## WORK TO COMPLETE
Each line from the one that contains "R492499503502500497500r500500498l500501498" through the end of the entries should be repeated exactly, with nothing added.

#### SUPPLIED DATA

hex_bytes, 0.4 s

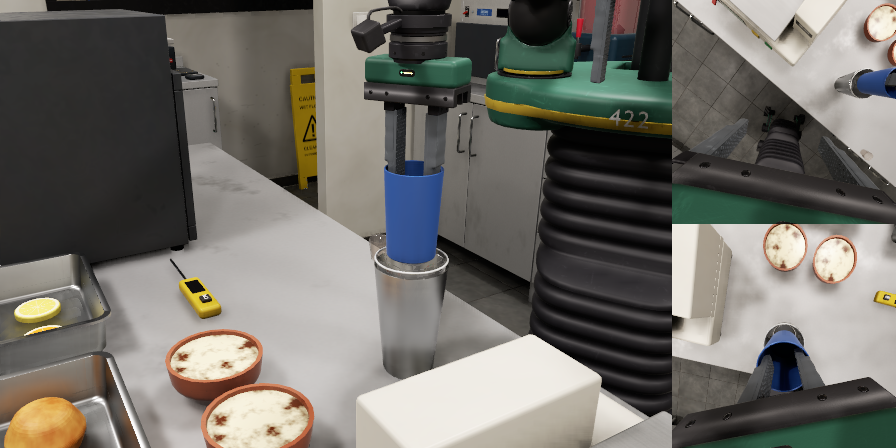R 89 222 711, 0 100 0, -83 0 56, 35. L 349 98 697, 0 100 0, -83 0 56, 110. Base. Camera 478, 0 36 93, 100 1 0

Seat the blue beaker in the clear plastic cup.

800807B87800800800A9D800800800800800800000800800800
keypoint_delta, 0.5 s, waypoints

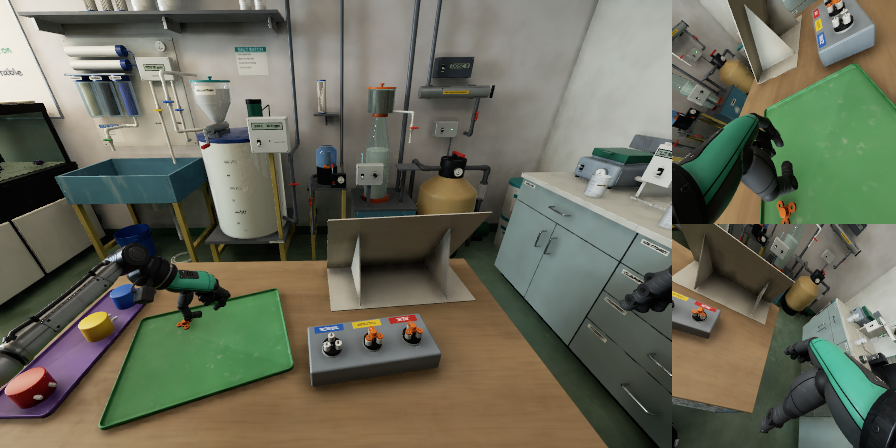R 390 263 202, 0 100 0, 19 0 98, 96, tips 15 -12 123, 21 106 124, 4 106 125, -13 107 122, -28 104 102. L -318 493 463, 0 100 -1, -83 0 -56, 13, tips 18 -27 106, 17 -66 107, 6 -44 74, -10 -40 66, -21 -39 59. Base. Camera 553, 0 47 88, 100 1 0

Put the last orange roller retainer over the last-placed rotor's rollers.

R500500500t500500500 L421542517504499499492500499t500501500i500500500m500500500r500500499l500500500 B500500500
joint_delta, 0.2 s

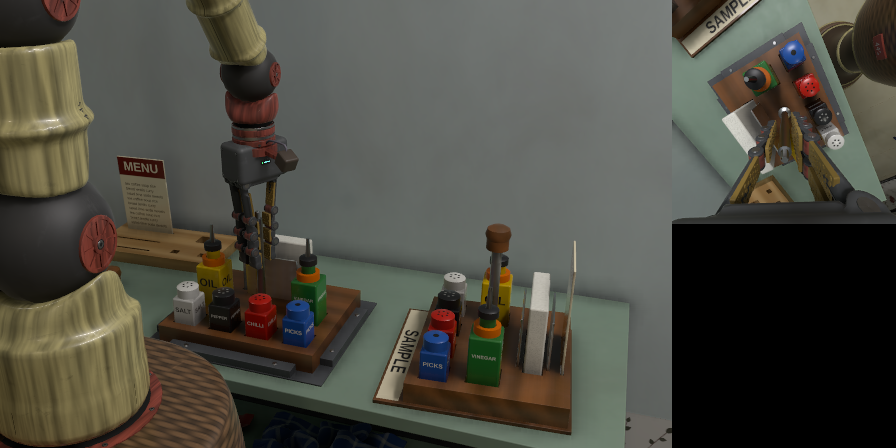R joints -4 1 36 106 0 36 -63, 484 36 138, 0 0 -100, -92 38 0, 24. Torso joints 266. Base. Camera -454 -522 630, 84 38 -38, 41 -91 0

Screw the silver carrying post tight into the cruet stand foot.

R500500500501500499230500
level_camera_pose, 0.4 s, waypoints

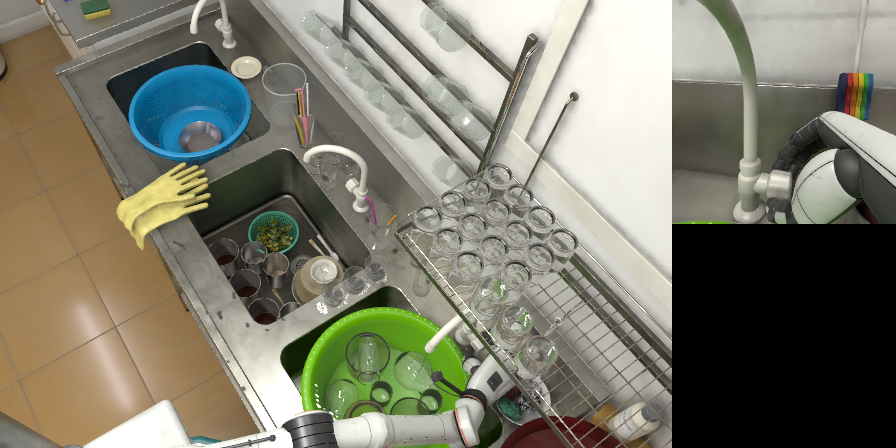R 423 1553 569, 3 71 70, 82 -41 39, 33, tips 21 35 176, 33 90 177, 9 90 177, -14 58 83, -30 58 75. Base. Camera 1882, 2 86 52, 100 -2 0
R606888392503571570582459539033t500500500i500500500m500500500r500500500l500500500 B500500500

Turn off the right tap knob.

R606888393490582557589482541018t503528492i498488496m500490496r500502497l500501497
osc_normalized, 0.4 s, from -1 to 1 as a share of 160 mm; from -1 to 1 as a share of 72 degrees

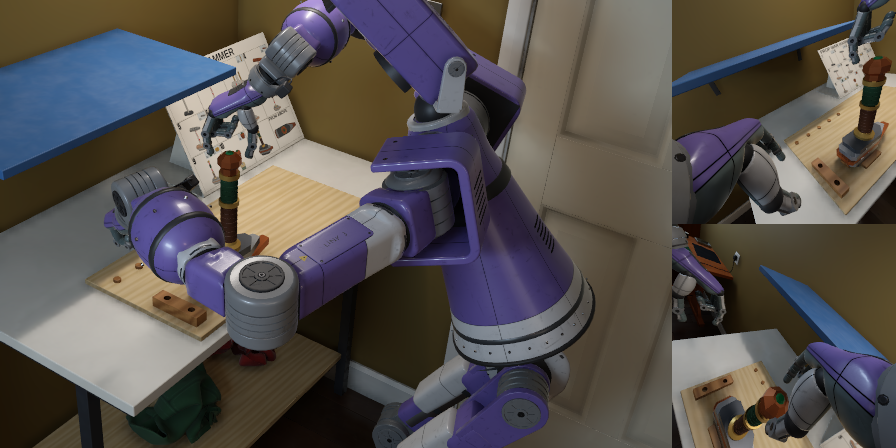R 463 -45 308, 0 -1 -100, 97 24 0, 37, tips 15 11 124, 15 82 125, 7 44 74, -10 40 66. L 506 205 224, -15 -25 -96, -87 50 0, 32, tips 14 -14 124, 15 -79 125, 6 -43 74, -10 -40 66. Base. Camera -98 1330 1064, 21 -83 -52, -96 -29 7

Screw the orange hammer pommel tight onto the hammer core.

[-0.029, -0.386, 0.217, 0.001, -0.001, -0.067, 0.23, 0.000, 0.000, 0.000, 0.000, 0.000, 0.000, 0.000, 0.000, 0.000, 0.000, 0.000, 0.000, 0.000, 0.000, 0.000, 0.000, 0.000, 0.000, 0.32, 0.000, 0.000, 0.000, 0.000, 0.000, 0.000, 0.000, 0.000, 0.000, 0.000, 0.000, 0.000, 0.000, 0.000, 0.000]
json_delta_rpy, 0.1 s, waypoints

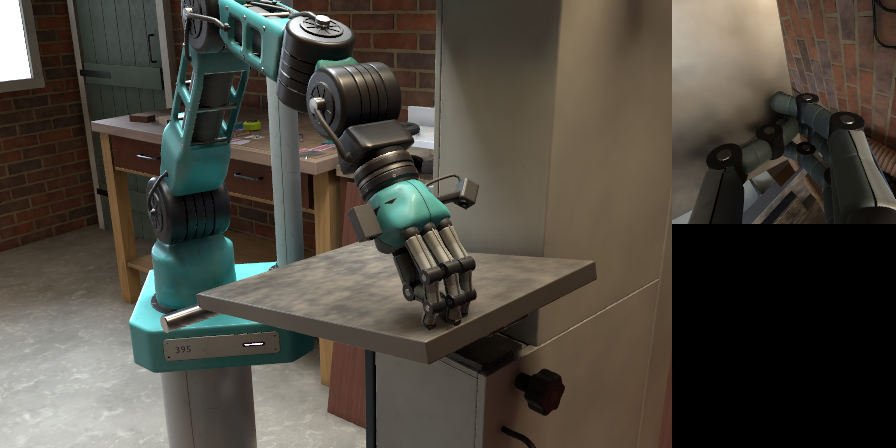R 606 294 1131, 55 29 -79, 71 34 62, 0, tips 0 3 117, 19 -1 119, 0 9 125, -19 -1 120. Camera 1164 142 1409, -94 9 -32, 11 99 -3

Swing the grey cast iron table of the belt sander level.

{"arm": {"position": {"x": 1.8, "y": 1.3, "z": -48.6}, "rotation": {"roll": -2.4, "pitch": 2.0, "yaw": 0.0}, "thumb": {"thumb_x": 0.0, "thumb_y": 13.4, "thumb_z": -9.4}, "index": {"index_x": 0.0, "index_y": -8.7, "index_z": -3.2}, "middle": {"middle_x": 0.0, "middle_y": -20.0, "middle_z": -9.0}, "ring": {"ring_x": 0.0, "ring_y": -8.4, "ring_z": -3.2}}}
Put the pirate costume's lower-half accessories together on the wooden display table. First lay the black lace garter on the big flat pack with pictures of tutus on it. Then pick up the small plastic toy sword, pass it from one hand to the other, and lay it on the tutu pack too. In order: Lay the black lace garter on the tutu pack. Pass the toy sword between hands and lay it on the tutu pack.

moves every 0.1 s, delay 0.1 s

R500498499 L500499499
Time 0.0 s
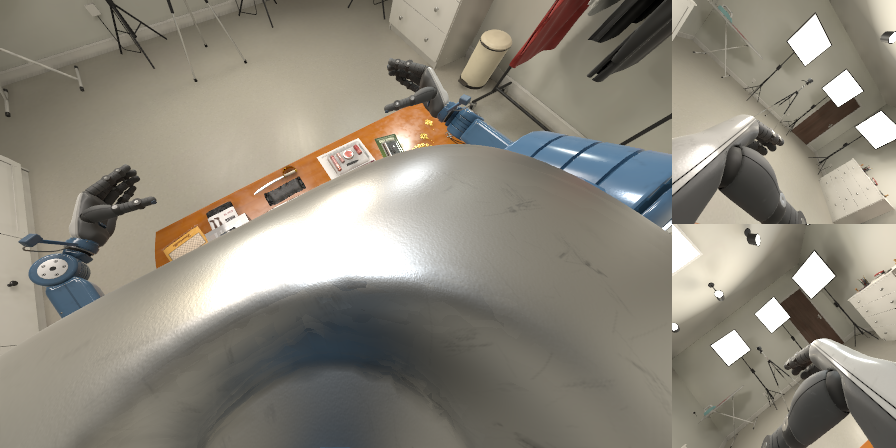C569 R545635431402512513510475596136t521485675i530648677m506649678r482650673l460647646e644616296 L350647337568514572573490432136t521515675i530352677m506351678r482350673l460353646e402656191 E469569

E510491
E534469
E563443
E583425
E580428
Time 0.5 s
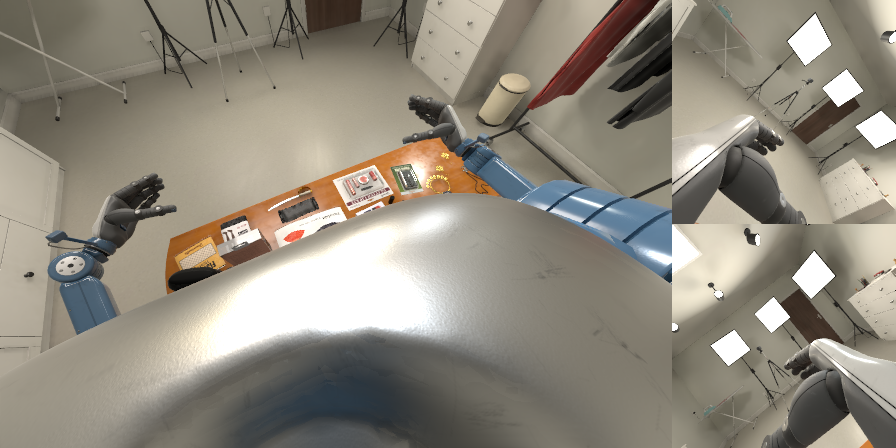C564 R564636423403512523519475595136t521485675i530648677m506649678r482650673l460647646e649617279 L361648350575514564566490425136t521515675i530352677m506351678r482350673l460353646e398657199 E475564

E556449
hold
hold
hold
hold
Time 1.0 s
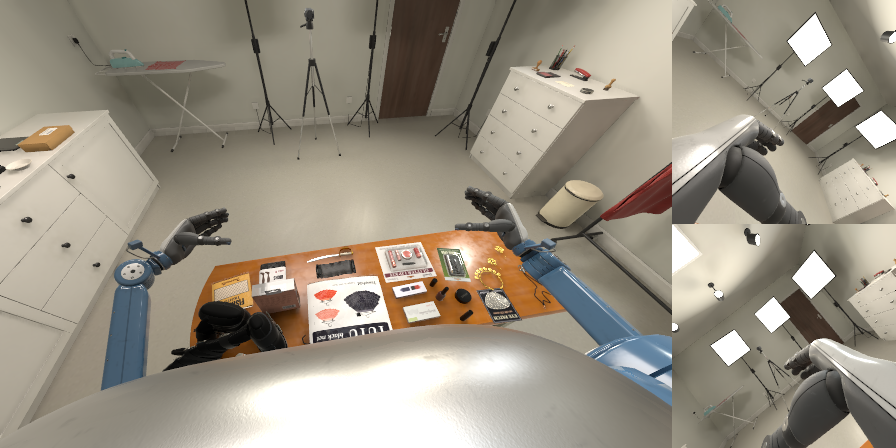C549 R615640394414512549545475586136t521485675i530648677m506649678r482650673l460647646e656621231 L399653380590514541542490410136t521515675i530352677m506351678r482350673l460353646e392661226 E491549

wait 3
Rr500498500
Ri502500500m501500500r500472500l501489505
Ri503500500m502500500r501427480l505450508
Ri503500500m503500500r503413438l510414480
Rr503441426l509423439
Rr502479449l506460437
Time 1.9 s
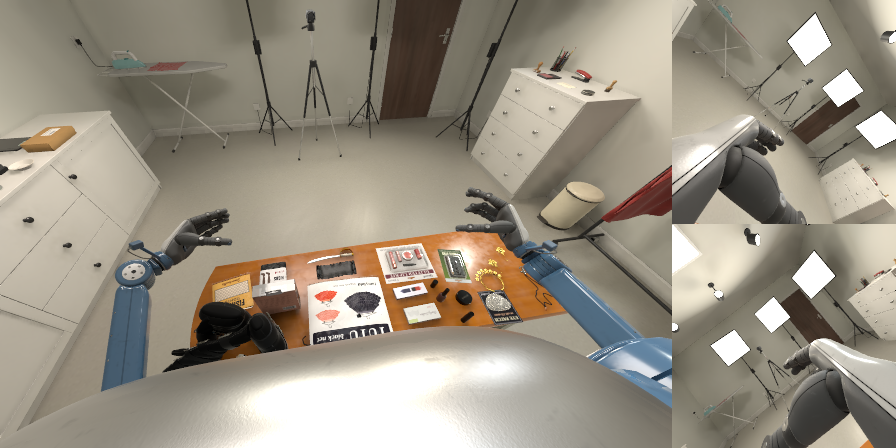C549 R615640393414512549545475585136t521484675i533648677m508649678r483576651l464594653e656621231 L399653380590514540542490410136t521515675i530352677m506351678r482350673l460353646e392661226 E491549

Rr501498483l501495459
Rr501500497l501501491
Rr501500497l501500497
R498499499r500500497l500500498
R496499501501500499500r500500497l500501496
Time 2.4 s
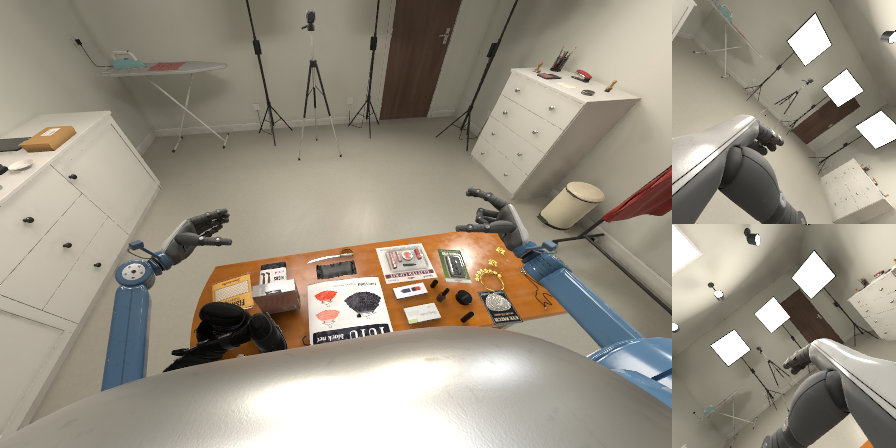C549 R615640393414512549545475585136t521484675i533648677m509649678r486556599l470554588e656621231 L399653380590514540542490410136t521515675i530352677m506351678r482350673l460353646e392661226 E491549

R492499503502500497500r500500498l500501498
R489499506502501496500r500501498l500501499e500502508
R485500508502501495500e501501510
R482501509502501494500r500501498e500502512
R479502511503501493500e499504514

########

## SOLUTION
R492499503502500497500r500500498l500501498
R489499506502501496500r500501498l500501499e500502508
R485500508502501495500e501501510
R482501509502501494500r500501498e500502512
R479502511503501493500e499504514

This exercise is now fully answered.